I looked at her, startled. It took me a minute, why did she want to know? That was what they used to call a personal question.

“Not any more,” I said.

“Me neither,” she said glumly. “I don’t know anyone who still is any more. I got a blood clot in my leg, what did you get?” She had a smear of mud across her cheek, her pink face layer was softening in the heat, like tar.

“I couldn’t see,” I said. “Things were blurry. They said it would clear up after a couple of months but it didn’t.” It was like having vaseline on my eyes but I didn’t say that.

Anna nodded; she was tugging at the weeds as though she was pulling hair. “Bastards,” she said, “they’re so smart, you think they’d be able to come up with something that’d work without killing you. David wants me to go back on, he says it’s no worse for you than aspirin, but next time it could be the heart or something. I mean, I’m not taking those kinds of chances.”

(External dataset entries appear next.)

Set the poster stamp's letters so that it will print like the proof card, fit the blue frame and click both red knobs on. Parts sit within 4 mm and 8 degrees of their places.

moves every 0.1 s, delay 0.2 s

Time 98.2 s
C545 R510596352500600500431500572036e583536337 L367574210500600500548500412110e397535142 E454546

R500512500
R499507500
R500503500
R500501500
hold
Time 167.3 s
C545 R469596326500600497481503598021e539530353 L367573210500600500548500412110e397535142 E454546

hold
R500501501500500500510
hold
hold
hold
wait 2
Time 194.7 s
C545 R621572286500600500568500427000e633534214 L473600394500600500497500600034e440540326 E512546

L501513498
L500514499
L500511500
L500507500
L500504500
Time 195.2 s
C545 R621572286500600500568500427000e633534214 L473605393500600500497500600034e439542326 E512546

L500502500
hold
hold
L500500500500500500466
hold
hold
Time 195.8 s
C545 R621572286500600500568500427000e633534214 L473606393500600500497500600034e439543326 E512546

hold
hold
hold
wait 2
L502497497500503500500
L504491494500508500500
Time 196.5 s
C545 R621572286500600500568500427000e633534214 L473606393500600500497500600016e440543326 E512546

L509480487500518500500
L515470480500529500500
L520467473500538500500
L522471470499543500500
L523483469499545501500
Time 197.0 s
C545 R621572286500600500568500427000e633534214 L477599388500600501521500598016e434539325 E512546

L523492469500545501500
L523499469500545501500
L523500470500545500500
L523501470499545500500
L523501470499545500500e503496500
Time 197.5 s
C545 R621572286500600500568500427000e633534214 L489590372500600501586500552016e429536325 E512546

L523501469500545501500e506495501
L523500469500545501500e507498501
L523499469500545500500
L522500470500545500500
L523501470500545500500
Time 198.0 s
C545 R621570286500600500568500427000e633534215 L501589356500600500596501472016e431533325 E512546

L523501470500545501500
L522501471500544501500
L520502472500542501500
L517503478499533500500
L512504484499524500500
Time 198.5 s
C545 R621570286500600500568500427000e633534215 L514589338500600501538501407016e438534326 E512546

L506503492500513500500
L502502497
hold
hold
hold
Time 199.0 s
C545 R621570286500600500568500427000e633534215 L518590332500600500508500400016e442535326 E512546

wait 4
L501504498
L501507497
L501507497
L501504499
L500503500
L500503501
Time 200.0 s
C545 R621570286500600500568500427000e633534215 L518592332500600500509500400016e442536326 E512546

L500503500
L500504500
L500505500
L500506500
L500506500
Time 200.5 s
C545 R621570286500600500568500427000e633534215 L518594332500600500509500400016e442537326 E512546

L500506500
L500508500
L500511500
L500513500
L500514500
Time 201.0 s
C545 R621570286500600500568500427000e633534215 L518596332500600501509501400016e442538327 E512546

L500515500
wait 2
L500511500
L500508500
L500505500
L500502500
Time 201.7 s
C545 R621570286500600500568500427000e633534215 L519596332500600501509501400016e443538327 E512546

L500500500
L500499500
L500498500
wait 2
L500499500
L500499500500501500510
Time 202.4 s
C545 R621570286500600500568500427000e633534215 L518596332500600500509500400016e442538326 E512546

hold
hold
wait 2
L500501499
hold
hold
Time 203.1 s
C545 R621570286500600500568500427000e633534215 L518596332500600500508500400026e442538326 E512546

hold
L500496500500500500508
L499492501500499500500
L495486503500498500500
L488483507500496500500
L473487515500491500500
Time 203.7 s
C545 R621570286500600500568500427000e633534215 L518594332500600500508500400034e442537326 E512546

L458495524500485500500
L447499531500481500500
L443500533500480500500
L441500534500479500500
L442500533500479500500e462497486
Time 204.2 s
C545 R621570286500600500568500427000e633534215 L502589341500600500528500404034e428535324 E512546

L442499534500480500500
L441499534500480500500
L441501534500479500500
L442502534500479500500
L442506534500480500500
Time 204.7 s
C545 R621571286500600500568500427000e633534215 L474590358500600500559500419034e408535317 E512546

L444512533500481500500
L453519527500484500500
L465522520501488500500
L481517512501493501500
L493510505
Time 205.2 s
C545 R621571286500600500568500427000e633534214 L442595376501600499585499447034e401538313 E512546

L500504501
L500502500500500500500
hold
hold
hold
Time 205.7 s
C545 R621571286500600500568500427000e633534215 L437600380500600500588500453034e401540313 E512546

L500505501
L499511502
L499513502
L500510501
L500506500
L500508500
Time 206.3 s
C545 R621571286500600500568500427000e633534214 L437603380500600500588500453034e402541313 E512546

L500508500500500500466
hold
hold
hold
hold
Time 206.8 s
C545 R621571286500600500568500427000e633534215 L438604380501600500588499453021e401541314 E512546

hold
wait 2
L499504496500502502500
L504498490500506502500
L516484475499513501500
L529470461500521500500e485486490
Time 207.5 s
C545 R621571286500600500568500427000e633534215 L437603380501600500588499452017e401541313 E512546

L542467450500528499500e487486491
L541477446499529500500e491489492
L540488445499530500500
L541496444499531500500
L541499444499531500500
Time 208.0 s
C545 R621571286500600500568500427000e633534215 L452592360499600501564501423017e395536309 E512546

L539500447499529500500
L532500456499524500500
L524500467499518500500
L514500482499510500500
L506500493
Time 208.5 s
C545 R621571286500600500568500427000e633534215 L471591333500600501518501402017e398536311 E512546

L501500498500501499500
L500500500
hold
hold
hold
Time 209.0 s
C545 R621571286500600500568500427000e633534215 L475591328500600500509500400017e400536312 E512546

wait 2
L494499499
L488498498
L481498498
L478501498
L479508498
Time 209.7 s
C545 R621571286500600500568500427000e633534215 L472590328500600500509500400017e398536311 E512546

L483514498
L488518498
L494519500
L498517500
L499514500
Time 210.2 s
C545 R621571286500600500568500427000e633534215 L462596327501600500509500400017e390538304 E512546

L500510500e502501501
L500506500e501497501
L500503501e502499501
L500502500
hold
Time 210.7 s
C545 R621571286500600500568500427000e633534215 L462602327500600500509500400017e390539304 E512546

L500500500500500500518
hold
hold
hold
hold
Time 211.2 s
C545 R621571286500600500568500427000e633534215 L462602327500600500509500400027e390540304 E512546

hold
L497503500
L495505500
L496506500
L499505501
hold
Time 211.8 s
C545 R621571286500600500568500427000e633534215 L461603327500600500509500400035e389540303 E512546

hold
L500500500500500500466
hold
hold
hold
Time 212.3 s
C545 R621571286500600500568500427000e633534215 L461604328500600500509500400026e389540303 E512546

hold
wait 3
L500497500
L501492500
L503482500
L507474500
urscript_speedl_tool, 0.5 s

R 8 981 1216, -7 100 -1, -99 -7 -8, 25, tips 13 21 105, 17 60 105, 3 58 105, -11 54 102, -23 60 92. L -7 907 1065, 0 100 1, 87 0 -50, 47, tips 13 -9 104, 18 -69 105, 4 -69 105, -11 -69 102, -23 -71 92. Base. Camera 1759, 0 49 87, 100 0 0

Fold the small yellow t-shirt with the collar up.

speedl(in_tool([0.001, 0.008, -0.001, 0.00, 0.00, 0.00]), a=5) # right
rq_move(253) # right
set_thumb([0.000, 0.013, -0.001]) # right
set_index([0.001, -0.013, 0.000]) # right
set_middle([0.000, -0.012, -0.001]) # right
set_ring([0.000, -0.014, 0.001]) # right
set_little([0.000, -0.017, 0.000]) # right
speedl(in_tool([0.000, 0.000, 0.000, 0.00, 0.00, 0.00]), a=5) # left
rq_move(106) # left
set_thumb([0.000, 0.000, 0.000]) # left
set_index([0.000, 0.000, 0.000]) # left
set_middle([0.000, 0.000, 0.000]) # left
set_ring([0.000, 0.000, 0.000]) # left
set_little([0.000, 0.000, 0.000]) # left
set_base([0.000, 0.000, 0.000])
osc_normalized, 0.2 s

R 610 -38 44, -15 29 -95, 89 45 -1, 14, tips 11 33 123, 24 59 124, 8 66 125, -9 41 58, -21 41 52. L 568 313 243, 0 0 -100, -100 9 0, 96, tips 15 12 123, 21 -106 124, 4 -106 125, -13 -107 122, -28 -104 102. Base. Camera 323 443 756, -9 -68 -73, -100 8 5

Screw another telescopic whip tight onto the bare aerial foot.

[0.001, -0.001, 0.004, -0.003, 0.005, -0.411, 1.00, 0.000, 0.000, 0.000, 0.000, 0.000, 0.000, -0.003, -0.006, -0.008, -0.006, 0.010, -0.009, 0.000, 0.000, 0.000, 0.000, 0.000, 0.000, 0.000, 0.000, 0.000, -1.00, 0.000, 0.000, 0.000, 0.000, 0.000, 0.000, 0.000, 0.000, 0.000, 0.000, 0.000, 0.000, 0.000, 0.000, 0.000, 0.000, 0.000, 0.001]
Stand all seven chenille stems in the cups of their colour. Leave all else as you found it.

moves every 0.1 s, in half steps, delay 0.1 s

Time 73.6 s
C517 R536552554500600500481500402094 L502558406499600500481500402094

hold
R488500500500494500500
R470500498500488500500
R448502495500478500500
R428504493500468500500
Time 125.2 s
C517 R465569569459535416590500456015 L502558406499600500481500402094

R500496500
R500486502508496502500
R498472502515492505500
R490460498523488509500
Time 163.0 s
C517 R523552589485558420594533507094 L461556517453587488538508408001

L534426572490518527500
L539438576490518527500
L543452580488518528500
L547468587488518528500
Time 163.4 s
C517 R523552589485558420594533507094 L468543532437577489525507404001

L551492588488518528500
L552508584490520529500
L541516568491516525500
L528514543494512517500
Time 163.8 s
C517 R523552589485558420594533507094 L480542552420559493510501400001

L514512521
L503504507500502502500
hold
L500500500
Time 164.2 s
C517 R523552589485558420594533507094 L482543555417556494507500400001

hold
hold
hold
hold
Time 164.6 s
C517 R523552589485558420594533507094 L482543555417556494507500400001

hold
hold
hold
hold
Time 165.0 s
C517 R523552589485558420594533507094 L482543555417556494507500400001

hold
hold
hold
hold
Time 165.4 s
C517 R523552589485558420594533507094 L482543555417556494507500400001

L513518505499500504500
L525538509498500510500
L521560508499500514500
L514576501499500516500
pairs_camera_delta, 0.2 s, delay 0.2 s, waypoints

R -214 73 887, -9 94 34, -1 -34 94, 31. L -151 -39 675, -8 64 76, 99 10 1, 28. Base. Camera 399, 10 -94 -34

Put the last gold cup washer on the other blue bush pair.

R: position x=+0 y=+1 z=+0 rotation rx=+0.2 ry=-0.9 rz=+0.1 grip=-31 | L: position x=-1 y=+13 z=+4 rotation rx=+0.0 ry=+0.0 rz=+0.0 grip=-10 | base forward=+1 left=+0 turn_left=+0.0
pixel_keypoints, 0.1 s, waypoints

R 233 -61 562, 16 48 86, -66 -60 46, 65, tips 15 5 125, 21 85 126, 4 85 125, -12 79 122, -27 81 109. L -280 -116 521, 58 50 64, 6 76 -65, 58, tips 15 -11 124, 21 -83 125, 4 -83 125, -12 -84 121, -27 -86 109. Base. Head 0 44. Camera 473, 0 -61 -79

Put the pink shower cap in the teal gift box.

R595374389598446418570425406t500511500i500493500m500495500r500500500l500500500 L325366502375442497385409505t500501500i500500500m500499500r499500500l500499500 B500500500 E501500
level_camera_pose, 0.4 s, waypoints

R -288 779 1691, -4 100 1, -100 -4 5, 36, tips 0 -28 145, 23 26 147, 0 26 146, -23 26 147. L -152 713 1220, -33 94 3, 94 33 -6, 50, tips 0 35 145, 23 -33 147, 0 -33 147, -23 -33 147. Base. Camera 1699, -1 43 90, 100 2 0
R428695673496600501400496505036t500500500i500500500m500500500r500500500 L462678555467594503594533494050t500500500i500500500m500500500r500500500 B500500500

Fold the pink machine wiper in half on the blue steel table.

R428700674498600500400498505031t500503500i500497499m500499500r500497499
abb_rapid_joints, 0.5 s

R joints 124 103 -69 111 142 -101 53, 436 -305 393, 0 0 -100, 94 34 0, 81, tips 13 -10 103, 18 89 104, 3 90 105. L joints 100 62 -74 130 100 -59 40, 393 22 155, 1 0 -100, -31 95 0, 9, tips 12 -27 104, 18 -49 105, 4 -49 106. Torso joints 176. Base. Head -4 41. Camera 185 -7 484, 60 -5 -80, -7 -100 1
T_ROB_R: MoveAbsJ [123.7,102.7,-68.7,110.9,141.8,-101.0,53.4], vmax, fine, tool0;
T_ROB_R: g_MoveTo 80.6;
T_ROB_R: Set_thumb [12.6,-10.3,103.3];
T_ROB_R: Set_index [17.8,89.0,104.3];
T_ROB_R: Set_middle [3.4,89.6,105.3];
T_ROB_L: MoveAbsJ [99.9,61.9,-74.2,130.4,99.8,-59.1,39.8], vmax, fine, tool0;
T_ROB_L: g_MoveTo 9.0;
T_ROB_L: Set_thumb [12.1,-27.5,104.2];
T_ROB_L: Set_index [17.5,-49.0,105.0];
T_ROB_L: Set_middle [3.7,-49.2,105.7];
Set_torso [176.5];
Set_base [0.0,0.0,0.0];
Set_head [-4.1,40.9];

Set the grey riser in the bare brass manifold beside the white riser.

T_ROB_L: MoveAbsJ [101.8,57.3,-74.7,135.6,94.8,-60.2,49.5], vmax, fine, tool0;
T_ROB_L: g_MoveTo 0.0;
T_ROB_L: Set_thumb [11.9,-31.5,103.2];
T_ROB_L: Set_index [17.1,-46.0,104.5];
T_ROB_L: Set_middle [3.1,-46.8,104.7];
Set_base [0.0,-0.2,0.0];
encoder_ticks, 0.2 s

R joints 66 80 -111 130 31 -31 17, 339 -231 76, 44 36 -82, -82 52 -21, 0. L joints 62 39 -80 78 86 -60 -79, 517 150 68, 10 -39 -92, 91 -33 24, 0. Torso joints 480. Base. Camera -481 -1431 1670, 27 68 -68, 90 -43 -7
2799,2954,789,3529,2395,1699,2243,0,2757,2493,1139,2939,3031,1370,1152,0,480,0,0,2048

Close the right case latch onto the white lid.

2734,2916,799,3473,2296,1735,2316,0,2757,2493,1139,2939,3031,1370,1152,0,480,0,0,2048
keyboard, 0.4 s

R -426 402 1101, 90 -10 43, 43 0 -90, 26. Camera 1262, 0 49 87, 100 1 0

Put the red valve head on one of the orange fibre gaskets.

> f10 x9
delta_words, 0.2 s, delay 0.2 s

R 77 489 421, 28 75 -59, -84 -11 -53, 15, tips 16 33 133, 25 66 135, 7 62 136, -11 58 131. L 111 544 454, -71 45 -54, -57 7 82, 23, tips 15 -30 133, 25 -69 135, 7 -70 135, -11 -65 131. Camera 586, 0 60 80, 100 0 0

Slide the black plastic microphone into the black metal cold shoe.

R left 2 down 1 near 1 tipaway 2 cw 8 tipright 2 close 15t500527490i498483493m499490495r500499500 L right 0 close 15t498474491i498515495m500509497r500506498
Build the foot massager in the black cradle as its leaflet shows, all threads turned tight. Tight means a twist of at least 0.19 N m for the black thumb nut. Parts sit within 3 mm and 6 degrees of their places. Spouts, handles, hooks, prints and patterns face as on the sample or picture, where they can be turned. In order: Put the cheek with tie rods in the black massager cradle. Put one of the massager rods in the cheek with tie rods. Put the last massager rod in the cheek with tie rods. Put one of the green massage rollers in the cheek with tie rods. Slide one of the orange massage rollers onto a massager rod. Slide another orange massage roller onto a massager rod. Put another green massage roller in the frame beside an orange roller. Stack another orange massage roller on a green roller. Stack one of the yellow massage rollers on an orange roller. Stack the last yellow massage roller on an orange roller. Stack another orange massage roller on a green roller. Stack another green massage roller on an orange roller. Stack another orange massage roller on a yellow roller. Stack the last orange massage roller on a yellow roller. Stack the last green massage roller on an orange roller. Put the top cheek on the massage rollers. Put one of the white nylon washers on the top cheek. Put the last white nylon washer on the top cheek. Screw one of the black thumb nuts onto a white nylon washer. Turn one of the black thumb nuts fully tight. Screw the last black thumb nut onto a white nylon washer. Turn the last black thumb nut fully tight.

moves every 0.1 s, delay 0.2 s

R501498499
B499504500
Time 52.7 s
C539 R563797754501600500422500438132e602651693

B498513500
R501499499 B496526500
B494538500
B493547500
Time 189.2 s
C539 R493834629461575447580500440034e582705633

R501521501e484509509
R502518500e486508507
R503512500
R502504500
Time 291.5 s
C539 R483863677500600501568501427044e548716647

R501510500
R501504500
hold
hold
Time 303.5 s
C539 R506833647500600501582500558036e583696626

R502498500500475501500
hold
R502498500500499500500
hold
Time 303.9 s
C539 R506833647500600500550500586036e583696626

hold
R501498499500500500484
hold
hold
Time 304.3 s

Love without fear, sex without risk, that’s what they wanted to be true; and they almost did it, I thought, they almost pulled it off, but as in magicians’ tricks or burglaries half-success is failure and we’re back to the other things. Love is taking precautions. Did you take any precautions, they say, not before but after. Sex used to smell like rubber gloves and now it does again, no more handy green plastic packages, moon-shaped so that the woman can pretend she’s still natural, cyclical, instead of a chemical slot machine. But soon they’ll have the artificial womb, I wonder how I feel about that. After the first I didn’t ever want to have another child, it was too much to go through for nothing, they shut you into a hospital, they shave the hair off you and tie your hands down and they don’t let you see, they don’t want you to understand, they want you to believe it’s their
power, not yours. They stick needles into you so you won’t hear anything, you might as well be a dead pig, your legs are up in a metal frame, they bend over you, technicians, mechanics, butchers, students clumsy or sniggering practising on your body, they take the baby out with a fork like a pickle out of a pickle jar. After that they fill your veins up with red plastic, I saw it running down through the tube. I won’t let them do that to me ever again.